Python's "time.sleep()" is implemented by calling the select
system-call, to allow for sub-second sleeps. In looking at recent Linux
kernel source (2.6.19.1), I see that errno 514 is ERESTARTNOHAND (restart
if no handler), and is in a section marked as "should never be seen by user
programs".
So, it would seem that the kernel is leaking this information where it
shouldn't be. I dug some into fs/select.c, and I see two possibilities for
leaking. The first I think is likely the problem:
(Post Reply)
-
In sys_select(), if STICK_TIMEOUTS is not set, and the
copy_to_user() call (fs/select.c:418 for 2.6.19.1) returns non-zero,
ERESTARTNOHAND could be propagated to user-space. Moving the "if (ret
== -ERESTARTNOHAND)" block outside one or both of the "if" blocks it's
currently in could reduce this. However, I don't fully understand the
implications of this move.
In sys_pselect7(), it has similar code, but after the block
mentioned above it has an "if (ret == -ERESTARTNOHAND)" block
(fs/select.c:500 for 2.6.19.1), but it never changes the
ERESTARTNOHAND into -EINTR. So, it looks like ERESTARTNOHAND can
definitely propagate back to userspace here.
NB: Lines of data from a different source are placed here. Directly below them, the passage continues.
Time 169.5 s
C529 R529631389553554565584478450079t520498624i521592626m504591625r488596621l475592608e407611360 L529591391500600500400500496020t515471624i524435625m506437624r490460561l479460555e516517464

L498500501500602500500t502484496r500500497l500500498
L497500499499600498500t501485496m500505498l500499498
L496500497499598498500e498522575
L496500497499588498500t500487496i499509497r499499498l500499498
try: time.sleep() except IOError, e: if e.errno != 514: raiseIt would be nice to know more about whether this really should be making it back to user-space, or not.
(Post Reply)
| Comment |
Hiro Sugawara Subject: ERESTARTNOHAND in userspace |
I've seen the same thing here. The platform is an x86_64 with SMP running 2.6.12. The server is a multi-threaded process. So far, only one incident has been reported.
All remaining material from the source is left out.